El llamado Napoleón negro era para muchos el rey de hierro, pero María Luisa siguió siendo reverenciada por ser una monarca bondadosa, capaz de asimilar como suyo a Armando Eugenio, fruto de una relación anterior tenida por su esposo.
Tanto amor se profesaba la pareja, según la correspondencia intercambiada entre ambos, que la fecha de su matrimonio, 15 de julio, fue decretada por Cristophe festividad nacional en homenaje a la esposa.
Pero la monarquía terminó convirtiéndose en un régimen despótico que motivó una sublevación popular.
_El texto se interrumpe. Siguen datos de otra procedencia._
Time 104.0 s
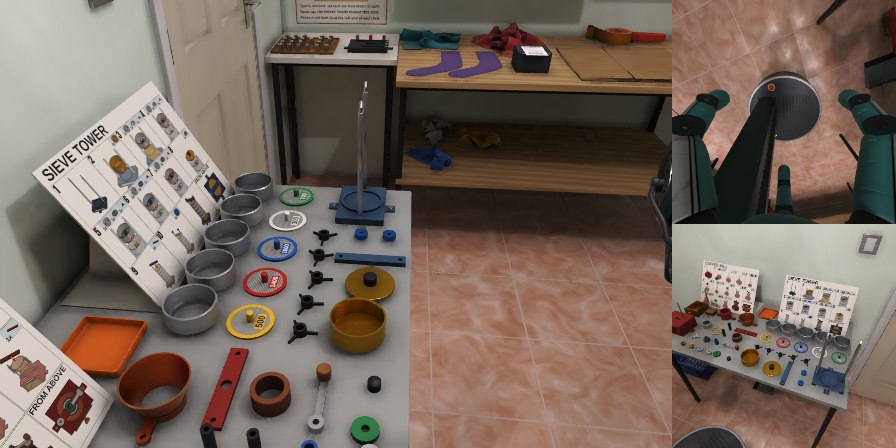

Esto, junto a la apoplejía que comenzó a padecer, influyeron en la decisión de Cristophe, de suicidarse el 8 de octubre de 1820, a los 53 años.
María Luisa y sus dos hijas partieron al exilio, primero a Inglaterra y luego a Italia, ante la terminación del reinado, pese a lo cual su condición de viuda de jefe de Estado fue respetada por mucho tiempo.
Los días de la primera reina negra de América se ensombrecieron con esa partida y, peor aún, cuando en Europa hubo que amputarle una pierna como resultado de una infección, acompañada por una neumonía, que terminó con su vida en marzo de 1851.